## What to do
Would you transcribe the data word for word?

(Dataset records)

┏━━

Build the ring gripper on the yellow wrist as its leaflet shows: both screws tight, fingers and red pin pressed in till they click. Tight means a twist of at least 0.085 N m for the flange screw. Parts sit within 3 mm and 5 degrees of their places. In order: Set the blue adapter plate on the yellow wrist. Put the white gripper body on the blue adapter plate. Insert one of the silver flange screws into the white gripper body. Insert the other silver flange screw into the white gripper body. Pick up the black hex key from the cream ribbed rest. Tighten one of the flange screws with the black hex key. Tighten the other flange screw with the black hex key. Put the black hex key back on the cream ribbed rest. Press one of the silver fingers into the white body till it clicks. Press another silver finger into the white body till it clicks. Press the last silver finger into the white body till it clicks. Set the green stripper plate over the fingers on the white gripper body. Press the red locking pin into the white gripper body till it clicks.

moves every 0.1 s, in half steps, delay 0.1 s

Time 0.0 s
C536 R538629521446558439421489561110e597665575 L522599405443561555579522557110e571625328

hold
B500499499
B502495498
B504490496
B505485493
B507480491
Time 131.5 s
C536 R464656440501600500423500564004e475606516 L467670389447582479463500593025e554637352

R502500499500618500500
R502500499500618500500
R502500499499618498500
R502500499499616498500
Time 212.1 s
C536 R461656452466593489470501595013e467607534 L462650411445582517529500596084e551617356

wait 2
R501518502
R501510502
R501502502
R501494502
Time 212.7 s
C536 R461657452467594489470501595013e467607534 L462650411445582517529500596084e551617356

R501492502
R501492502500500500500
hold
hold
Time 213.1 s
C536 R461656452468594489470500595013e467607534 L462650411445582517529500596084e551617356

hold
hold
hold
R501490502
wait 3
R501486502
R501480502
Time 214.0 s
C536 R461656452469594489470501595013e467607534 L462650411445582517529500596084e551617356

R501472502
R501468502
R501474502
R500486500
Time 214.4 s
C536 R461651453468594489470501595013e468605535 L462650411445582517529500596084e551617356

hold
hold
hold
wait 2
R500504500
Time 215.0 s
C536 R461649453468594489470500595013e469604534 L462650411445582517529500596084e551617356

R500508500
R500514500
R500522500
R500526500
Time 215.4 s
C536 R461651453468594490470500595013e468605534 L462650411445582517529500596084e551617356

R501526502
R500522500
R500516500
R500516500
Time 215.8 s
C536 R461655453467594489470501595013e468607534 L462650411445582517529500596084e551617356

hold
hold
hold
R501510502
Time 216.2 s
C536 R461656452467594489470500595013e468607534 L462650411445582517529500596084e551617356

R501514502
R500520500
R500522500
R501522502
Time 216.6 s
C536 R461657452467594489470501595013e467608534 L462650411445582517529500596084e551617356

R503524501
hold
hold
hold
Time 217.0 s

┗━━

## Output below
Build the ring gripper on the yellow wrist as its leaflet shows: both screws tight, fingers and red pin pressed in till they click. Tight means a twist of at least 0.085 N m for the flange screw. Parts sit within 3 mm and 5 degrees of their places. In order: Set the blue adapter plate on the yellow wrist. Put the white gripper body on the blue adapter plate. Insert one of the silver flange screws into the white gripper body. Insert the other silver flange screw into the white gripper body. Pick up the black hex key from the cream ribbed rest. Tighten one of the flange screws with the black hex key. Tighten the other flange screw with the black hex key. Put the black hex key back on the cream ribbed rest. Press one of the silver fingers into the white body till it clicks. Press another silver finger into the white body till it clicks. Press the last silver finger into the white body till it clicks. Set the green stripper plate over the fingers on the white gripper body. Press the red locking pin into the white gripper body till it clicks.

moves every 0.1 s, in half steps, delay 0.1 s

Time 0.0 s
C536 R538629521446558439421489561110e597665575 L522599405443561555579522557110e571625328

hold
B500499499
B502495498
B504490496
B505485493
B507480491
Time 131.5 s
C536 R464656440501600500423500564004e475606516 L467670389447582479463500593025e554637352

R502500499500618500500
R502500499500618500500
R502500499499618498500
R502500499499616498500
Time 212.1 s
C536 R461656452466593489470501595013e467607534 L462650411445582517529500596084e551617356

wait 2
R501518502
R501510502
R501502502
R501494502
Time 212.7 s
C536 R461657452467594489470501595013e467607534 L462650411445582517529500596084e551617356

R501492502
R501492502500500500500
hold
hold
Time 213.1 s
C536 R461656452468594489470500595013e467607534 L462650411445582517529500596084e551617356

hold
hold
hold
R501490502
wait 3
R501486502
R501480502
Time 214.0 s
C536 R461656452469594489470501595013e467607534 L462650411445582517529500596084e551617356

R501472502
R501468502
R501474502
R500486500
Time 214.4 s
C536 R461651453468594489470501595013e468605535 L462650411445582517529500596084e551617356

hold
hold
hold
wait 2
R500504500
Time 215.0 s
C536 R461649453468594489470500595013e469604534 L462650411445582517529500596084e551617356

R500508500
R500514500
R500522500
R500526500
Time 215.4 s
C536 R461651453468594490470500595013e468605534 L462650411445582517529500596084e551617356

R501526502
R500522500
R500516500
R500516500
Time 215.8 s
C536 R461655453467594489470501595013e468607534 L462650411445582517529500596084e551617356

hold
hold
hold
R501510502
Time 216.2 s
C536 R461656452467594489470500595013e468607534 L462650411445582517529500596084e551617356

R501514502
R500520500
R500522500
R501522502
Time 216.6 s
C536 R461657452467594489470501595013e467608534 L462650411445582517529500596084e551617356

R503524501
hold
hold
hold
Time 217.0 s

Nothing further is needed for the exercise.